Posts tagged ‘advocacy’
Why Pimping Must Be Legal Too. by Cheryl Overs with special thanks to Marc of Frankfurt for giving this article a much better name.
Sex workers rights activists are living in exciting times. We now have a formal mechanism for inputting into UN policy, the NSWP UNAIDS Advisory Group on HIV and Sex Work and the Commission on HIV and Law convened by UNDP is a golden opportunity for an authoritative recommendation that sex work be decriminalised. Substantial support for such a recommendation has already come from senior UN officials including the Secretary General and the UN Special Rapporteur on the Right to Health.
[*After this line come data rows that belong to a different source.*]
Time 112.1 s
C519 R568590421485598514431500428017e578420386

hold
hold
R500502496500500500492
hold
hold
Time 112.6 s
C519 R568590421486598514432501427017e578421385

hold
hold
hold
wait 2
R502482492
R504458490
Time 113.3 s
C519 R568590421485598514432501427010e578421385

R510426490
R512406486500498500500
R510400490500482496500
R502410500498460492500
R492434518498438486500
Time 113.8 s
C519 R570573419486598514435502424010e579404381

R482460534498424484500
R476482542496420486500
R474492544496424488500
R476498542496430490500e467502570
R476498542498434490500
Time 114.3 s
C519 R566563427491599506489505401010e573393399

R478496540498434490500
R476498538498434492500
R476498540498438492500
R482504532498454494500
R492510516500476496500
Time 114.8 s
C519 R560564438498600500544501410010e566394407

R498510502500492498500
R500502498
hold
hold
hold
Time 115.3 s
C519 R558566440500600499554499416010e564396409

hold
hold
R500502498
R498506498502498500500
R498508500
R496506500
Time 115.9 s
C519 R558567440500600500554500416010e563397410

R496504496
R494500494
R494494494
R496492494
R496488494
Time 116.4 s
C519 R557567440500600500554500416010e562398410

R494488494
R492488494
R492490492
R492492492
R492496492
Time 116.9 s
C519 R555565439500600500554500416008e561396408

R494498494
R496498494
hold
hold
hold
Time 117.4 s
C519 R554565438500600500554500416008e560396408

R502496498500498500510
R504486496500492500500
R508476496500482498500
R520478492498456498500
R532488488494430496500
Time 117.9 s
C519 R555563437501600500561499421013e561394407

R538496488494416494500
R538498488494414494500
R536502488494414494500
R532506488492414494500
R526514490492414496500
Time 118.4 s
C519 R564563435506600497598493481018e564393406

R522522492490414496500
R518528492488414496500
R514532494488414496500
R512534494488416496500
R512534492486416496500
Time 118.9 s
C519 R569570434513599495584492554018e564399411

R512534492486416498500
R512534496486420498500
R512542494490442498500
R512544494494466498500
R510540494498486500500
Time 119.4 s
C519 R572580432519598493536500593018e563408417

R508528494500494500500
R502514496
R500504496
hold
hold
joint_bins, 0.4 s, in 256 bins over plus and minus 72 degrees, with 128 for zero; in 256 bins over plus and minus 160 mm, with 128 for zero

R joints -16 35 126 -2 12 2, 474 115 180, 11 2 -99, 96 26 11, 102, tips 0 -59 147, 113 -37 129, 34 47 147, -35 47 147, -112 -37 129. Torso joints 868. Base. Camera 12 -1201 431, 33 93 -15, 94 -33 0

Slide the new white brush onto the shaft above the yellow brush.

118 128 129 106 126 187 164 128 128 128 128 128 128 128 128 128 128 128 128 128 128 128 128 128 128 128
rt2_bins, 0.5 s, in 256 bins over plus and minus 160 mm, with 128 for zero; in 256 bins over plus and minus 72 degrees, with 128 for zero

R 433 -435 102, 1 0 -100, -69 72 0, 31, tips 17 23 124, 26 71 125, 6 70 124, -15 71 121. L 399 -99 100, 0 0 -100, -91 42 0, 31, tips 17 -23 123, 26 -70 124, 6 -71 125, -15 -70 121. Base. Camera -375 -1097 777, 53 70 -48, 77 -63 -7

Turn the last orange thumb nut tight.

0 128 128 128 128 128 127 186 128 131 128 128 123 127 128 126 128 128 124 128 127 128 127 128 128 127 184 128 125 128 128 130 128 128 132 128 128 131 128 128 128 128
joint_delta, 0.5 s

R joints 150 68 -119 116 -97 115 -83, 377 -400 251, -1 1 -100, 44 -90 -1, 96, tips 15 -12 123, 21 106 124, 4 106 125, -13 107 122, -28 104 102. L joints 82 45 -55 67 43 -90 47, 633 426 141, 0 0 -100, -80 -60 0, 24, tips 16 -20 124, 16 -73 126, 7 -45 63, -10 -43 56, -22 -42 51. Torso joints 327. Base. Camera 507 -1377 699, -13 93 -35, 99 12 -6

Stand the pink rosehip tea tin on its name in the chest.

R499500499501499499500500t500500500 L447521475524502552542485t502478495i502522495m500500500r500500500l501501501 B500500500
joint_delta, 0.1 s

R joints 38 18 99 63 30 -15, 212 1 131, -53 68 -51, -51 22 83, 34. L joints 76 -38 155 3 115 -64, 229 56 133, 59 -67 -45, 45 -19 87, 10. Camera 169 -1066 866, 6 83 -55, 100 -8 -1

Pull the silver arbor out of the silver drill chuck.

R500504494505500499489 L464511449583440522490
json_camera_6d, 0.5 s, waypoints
When sex work began to be decriminalised in Australia more than 20 years ago I thought we were the first in a domino effect of collapsing sex work laws globally . I knew hardly anything of the outside world then. I now understand much better why the opposite has happened and why, with a couple of exceptions, laws against sex work have worsened for sex workers globally. Although those reasons are obviously varied and complex, I think the issue of removing laws against living off immoral earnings, brothel keeping etc has functioned as a ‘deal breaker’ that has impeded us forming the alliances we need to move the decriminalisation agenda forward globally.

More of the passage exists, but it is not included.